Bajo perfil

Amado Fuguet Ventura

Cada vez con más frecuencia, los dueños y altos ejecutivos de empresas que hacen vida en el mercado venezolano, están adoptando una política de bajo perfil público. Cada quien tiene sus razones, muy válidas, por cierto. Sigue leyendo

Las fronteras del diálogo

Las fronteras del diálogo

AMADO FUGUET VENTURA

Consultor comunicacional

Toma cuerpo en la agenda de un grupo de empresas y organizaciones venezolanas la necesidad de que se abran espacios para desarrollar un diálogo intenso donde se debatan los asuntos que están generando discordia en la sociedad.

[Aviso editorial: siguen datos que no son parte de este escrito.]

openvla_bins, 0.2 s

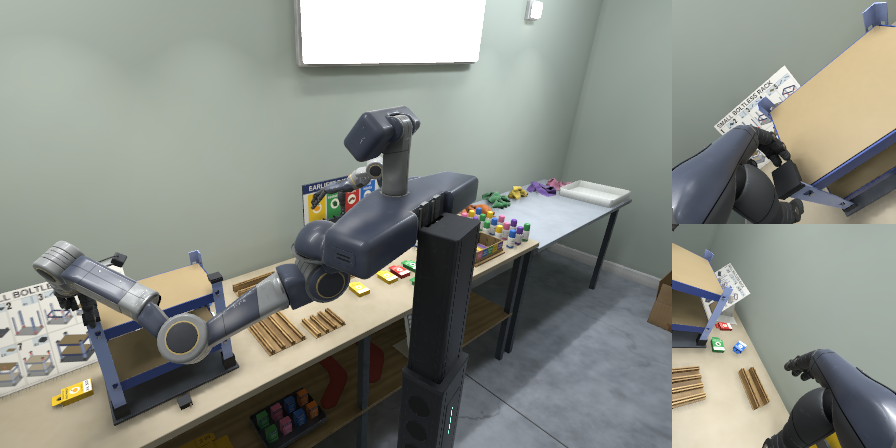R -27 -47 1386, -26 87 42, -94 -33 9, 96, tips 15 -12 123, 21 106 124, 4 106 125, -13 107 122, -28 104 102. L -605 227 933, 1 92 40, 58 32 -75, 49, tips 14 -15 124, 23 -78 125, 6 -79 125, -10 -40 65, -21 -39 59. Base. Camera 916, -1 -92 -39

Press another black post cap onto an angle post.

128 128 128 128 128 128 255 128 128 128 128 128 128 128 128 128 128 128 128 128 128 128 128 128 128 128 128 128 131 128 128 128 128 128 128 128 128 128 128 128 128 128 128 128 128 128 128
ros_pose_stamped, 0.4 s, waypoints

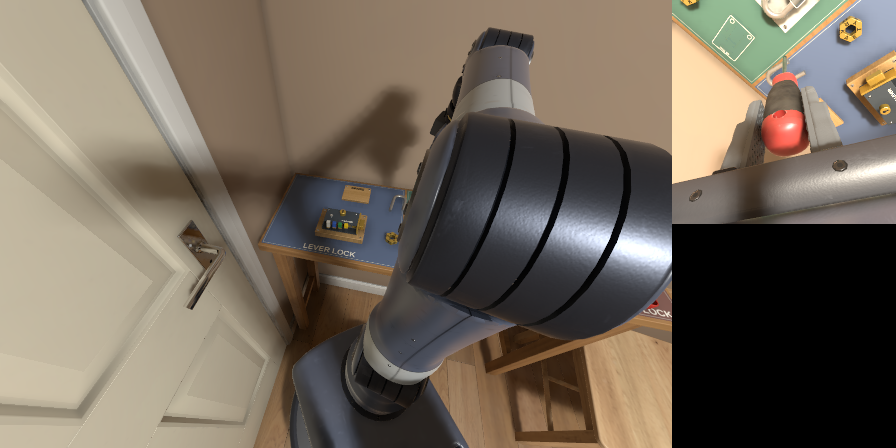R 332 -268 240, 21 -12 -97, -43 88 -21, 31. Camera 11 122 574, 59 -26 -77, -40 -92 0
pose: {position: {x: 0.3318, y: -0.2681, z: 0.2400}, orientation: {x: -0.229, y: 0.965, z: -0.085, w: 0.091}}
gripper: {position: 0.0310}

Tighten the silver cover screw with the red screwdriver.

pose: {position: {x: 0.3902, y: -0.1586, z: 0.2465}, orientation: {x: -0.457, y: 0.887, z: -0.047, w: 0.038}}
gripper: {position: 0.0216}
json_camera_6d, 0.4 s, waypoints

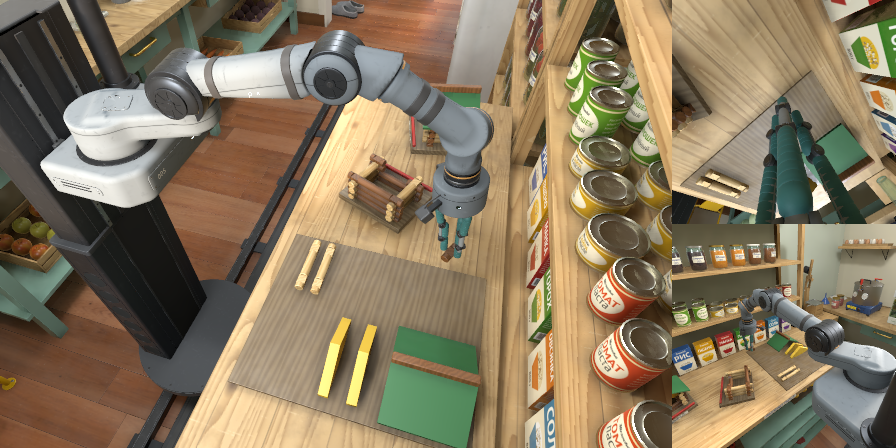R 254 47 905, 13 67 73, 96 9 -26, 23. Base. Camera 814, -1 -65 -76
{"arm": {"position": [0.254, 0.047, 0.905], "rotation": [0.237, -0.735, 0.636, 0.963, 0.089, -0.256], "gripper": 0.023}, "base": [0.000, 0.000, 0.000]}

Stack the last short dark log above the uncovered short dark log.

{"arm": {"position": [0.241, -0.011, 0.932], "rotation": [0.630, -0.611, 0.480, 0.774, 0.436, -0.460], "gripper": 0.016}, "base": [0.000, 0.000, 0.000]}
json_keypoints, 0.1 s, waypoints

Dos comportamientos perversos han ido caracterizando el entorno: la violencia y el silencio. El territorio del diálogo, efectivamente, tiene esas dos fronteras extremas que limitan la participación, la expresión de opiniones y la generación de ideas. Y, por lo tanto, bloquean las posibilidades de negociar acuerdos satisfactorios para todos los actores.

La violencia tiene varios grados de intensidad, que van desde la descalificación del otro, hasta el insulto y la agresión física, como la sufrida por los colegas periodistas de la Cadena Capriles. Es imposible pensar que desde esta posición alguien pueda salir ganando. Ni el agresor ni el agredido.

En la otra frontera está el silencio. Mientras se cultiva la desconfianza y el miedo, la gente tiende a cuidarse de participar en los espacios públicos, hasta el punto de abstraerse y autocensurarse. El individuo se retira completamente de la realidad nacional.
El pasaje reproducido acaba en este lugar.